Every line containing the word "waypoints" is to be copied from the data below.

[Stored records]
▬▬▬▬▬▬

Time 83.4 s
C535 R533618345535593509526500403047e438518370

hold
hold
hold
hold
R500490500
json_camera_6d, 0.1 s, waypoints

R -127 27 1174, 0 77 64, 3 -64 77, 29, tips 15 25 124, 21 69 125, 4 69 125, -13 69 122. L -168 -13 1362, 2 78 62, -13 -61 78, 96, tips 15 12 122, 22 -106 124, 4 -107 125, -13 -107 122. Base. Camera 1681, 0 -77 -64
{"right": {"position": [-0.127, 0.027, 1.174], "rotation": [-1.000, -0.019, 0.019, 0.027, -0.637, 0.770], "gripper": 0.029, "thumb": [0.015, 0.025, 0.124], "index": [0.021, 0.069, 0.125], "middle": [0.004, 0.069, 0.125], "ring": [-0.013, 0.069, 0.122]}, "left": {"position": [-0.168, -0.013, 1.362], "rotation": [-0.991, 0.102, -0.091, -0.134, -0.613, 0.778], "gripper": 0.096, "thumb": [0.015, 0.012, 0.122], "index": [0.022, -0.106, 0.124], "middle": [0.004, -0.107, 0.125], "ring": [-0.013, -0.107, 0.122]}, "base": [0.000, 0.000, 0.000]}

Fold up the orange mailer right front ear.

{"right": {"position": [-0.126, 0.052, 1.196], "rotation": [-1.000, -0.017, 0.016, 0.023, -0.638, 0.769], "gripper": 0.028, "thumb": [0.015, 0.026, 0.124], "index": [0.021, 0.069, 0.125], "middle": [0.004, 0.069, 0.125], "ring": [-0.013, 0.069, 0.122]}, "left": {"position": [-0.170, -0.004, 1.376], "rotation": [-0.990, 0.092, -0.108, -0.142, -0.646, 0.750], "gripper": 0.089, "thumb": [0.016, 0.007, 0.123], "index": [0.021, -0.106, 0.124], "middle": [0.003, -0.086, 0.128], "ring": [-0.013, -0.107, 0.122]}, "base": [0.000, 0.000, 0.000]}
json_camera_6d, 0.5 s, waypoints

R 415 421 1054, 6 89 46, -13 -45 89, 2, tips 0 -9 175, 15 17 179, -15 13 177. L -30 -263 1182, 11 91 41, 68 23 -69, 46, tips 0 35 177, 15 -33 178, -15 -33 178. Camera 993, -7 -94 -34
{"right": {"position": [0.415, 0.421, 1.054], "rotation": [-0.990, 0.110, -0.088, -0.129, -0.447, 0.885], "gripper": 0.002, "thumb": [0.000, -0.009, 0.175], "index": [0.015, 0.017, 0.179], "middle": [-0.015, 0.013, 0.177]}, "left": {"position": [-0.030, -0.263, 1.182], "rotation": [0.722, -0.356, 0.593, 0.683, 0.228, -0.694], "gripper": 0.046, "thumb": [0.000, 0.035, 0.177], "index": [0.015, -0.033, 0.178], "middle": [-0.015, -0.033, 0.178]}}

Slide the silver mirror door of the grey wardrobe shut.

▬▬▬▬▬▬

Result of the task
json_camera_6d, 0.1 s, waypoints
json_camera_6d, 0.5 s, waypoints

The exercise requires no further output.